A simple “meet-in-the-middle” approach that is recommended by vendors such as Symantec is to have their products provide the high availability and performance infrastructure to manage CRS and then in turn let CRS manage all the database components. Think about it this way: You have an application-CRS-that needs to be clustered, and you cluster it using a third-party cluster product. The primary advantage of this approach is that you are now complementing CRS in areas where its own capabilities are meager and creating a “best-of-both-worlds scenario.” The biggest disadvantage of this approach is cost: The main reason why Oracle is bundling CRS and all other “goodies” in its database suite is to have a “one-stop shop” for everything needed to manage the database, but whether they are really mature and stable or not is a different story. Adding third-party cluster software adds cost.

Heartbeats and messaging-In the Oracle world, heartbeats are also known as “interconnects.” They are very similar to the heartbeats used by other clustering engines-a private and/or dedicated network that is exclusively used to keep all nodes in sync. CRS uses heartbeats for “cache fusion”-in other words, to ensure writes and reads performed by one node are known and acknowledged by all the other nodes-primarily to prevent data corruption.

There is one major shortcoming, however: In release 1 of 10g there was no facility to provide high availability for heartbeats using either multiple IP or network interfaces or providing a network interface fail-over mechanism (like Solaris IP Multipathing or Veritas MultiNIC). As a result, if you are implementing a pure RAC, you have to depend on the operating system to provide this type of high availability. If you need to aggregate ports (as with Solaris Trunking or HP-UX APA) you may incur additional licensing costs.

By default, Oracle uses the UDP protocol for messaging. Some clustering software, such as Sun Cluster and Veritas SFRAC, provides libraries that allow you to replace UDP with their proprietary protocols for this purpose. There is a lot of debate as to whether these are more stable than UDP. Oracle recommends against replacing UDP, but the company supports both configurations. Veritas SFRAC also provides special agents to monitor the heartbeat interfaces using its own messaging protocols to add an additional layer of protection.

Port aggregation-The limitations posed by CRS with respect to network high availability or port aggregation apply to virtual IP addresses as well. CRS handles fail-over of the virtual IP addresses between nodes, but assumes no responsibility for providing local high availability for any network failure. If you have a node that is well configured, there should be no reason to fail an entire database instance over for a single network failure. Therefore, it is absolutely necessary to provide network high availability using methods described above.

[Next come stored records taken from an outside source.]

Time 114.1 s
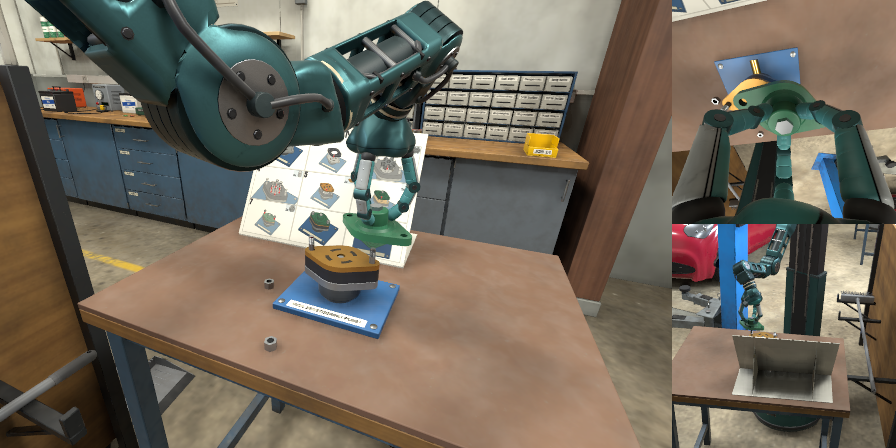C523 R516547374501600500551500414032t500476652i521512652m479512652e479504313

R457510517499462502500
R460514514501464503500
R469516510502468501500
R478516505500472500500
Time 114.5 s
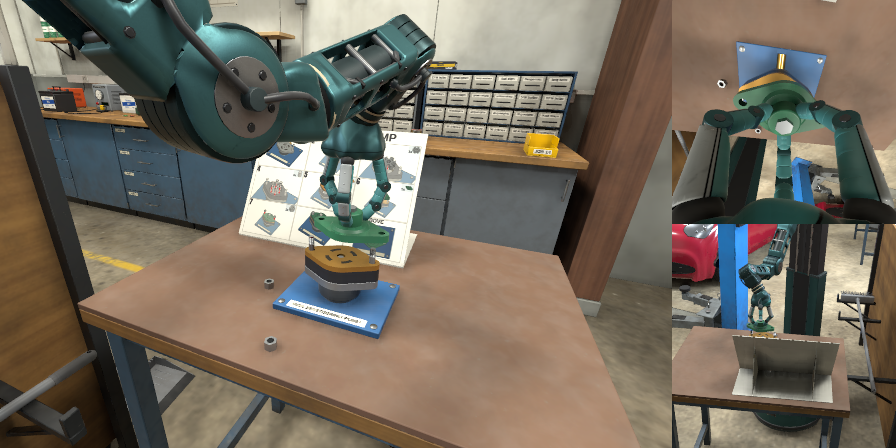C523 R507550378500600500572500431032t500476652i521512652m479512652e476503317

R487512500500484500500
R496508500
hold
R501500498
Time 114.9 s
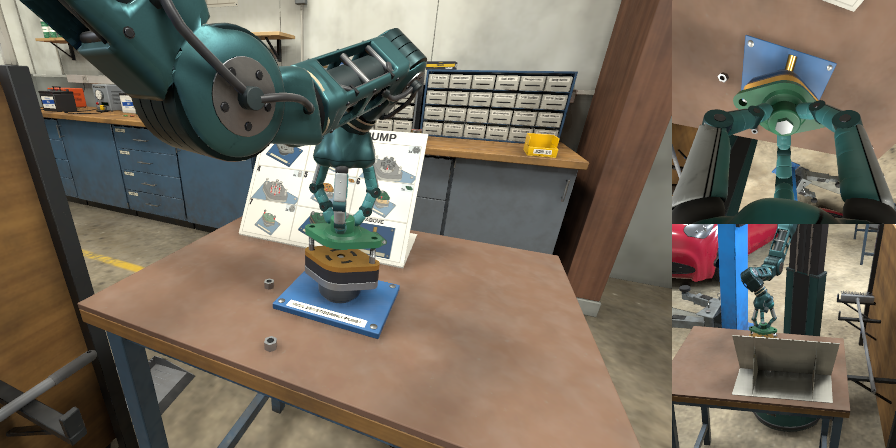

Replication-If you are planning to replicate your RAC environment for disaster-recovery purposes, be aware that Oracle’s vehicle of choice for this is Data Guard. If you have already invested in another replication product, such as EMC’s SRDF or something similar, you may have to integrate it yourself or use third-party cluster agents because Oracle does not provide integration tools.

Data Guard in 10g has some worthwhile improvements over previous versions and deserves evaluation. However, your choice of which replication product to use will largely depend on whether you are planning to replicate just the 10g cluster or a lot of non-Oracle applications, because Data Guard only works with Oracle.

In conclusion, Oracle 10g is a good suite with all the necessary pieces to get RAC configured “out of the box.” However, some of the newer components such as CRS, ASM, etc., are still relatively new and may require a few revisions to make them really robust. For now, it may make sense to go with a hybrid approach using best-of-breed technologies from various vendors, including Oracle, for what they do best.

Ashish Nadkarni is a senior consultant with GlassHouse Technologies (www.glasshouse.com).